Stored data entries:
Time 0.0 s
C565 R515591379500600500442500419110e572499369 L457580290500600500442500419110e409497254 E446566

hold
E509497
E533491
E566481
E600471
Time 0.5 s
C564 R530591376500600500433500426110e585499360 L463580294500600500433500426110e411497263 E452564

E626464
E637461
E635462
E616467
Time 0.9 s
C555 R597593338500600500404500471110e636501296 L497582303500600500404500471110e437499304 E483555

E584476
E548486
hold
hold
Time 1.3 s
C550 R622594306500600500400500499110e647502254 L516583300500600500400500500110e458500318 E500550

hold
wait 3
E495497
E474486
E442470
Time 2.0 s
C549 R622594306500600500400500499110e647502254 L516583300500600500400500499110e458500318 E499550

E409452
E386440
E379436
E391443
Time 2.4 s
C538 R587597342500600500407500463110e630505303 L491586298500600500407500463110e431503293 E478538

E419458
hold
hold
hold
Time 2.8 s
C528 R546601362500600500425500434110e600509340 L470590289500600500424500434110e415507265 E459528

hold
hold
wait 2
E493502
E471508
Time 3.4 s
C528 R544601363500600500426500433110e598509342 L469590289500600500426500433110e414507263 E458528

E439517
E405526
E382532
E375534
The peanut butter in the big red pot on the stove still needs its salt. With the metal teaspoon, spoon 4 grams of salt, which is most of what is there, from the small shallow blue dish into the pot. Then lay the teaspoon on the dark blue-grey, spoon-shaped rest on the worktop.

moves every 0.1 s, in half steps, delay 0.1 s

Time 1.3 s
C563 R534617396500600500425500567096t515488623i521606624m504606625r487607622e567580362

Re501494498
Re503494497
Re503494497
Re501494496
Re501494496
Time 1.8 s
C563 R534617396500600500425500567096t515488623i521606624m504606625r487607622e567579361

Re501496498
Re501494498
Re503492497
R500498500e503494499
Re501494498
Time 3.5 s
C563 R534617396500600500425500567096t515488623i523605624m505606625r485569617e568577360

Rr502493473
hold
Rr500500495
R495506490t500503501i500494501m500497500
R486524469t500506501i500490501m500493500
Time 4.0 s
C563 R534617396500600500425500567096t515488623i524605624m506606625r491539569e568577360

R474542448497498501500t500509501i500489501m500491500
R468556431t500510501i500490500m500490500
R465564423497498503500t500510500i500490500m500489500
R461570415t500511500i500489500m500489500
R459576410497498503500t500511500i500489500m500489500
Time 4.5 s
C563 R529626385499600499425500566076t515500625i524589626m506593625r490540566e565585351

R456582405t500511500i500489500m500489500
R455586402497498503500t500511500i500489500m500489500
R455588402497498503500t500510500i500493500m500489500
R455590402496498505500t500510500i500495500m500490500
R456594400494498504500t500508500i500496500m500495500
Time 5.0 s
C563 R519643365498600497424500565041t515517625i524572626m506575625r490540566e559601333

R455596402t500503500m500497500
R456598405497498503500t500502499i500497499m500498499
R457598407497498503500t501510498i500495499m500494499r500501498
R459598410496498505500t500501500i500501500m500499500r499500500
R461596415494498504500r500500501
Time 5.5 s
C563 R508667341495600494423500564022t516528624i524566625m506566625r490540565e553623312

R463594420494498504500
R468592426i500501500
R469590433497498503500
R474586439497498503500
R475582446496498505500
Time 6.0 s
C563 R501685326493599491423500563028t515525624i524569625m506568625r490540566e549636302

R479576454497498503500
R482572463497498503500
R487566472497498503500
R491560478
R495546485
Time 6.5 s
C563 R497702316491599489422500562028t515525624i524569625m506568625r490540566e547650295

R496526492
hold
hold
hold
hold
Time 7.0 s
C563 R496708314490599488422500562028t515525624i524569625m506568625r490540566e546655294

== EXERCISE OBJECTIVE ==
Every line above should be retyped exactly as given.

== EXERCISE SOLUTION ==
Time 0.0 s
C565 R515591379500600500442500419110e572499369 L457580290500600500442500419110e409497254 E446566

hold
E509497
E533491
E566481
E600471
Time 0.5 s
C564 R530591376500600500433500426110e585499360 L463580294500600500433500426110e411497263 E452564

E626464
E637461
E635462
E616467
Time 0.9 s
C555 R597593338500600500404500471110e636501296 L497582303500600500404500471110e437499304 E483555

E584476
E548486
hold
hold
Time 1.3 s
C550 R622594306500600500400500499110e647502254 L516583300500600500400500500110e458500318 E500550

hold
wait 3
E495497
E474486
E442470
Time 2.0 s
C549 R622594306500600500400500499110e647502254 L516583300500600500400500499110e458500318 E499550

E409452
E386440
E379436
E391443
Time 2.4 s
C538 R587597342500600500407500463110e630505303 L491586298500600500407500463110e431503293 E478538

E419458
hold
hold
hold
Time 2.8 s
C528 R546601362500600500425500434110e600509340 L470590289500600500424500434110e415507265 E459528

hold
hold
wait 2
E493502
E471508
Time 3.4 s
C528 R544601363500600500426500433110e598509342 L469590289500600500426500433110e414507263 E458528

E439517
E405526
E382532
E375534
The peanut butter in the big red pot on the stove still needs its salt. With the metal teaspoon, spoon 4 grams of salt, which is most of what is there, from the small shallow blue dish into the pot. Then lay the teaspoon on the dark blue-grey, spoon-shaped rest on the worktop.

moves every 0.1 s, in half steps, delay 0.1 s

Time 1.3 s
C563 R534617396500600500425500567096t515488623i521606624m504606625r487607622e567580362

Re501494498
Re503494497
Re503494497
Re501494496
Re501494496
Time 1.8 s
C563 R534617396500600500425500567096t515488623i521606624m504606625r487607622e567579361

Re501496498
Re501494498
Re503492497
R500498500e503494499
Re501494498
Time 3.5 s
C563 R534617396500600500425500567096t515488623i523605624m505606625r485569617e568577360

Rr502493473
hold
Rr500500495
R495506490t500503501i500494501m500497500
R486524469t500506501i500490501m500493500
Time 4.0 s
C563 R534617396500600500425500567096t515488623i524605624m506606625r491539569e568577360

R474542448497498501500t500509501i500489501m500491500
R468556431t500510501i500490500m500490500
R465564423497498503500t500510500i500490500m500489500
R461570415t500511500i500489500m500489500
R459576410497498503500t500511500i500489500m500489500
Time 4.5 s
C563 R529626385499600499425500566076t515500625i524589626m506593625r490540566e565585351

R456582405t500511500i500489500m500489500
R455586402497498503500t500511500i500489500m500489500
R455588402497498503500t500510500i500493500m500489500
R455590402496498505500t500510500i500495500m500490500
R456594400494498504500t500508500i500496500m500495500
Time 5.0 s
C563 R519643365498600497424500565041t515517625i524572626m506575625r490540566e559601333

R455596402t500503500m500497500
R456598405497498503500t500502499i500497499m500498499
R457598407497498503500t501510498i500495499m500494499r500501498
R459598410496498505500t500501500i500501500m500499500r499500500
R461596415494498504500r500500501
Time 5.5 s
C563 R508667341495600494423500564022t516528624i524566625m506566625r490540565e553623312

R463594420494498504500
R468592426i500501500
R469590433497498503500
R474586439497498503500
R475582446496498505500
Time 6.0 s
C563 R501685326493599491423500563028t515525624i524569625m506568625r490540566e549636302

R479576454497498503500
R482572463497498503500
R487566472497498503500
R491560478
R495546485
Time 6.5 s
C563 R497702316491599489422500562028t515525624i524569625m506568625r490540566e547650295

R496526492
hold
hold
hold
hold
Time 7.0 s
C563 R496708314490599488422500562028t515525624i524569625m506568625r490540566e546655294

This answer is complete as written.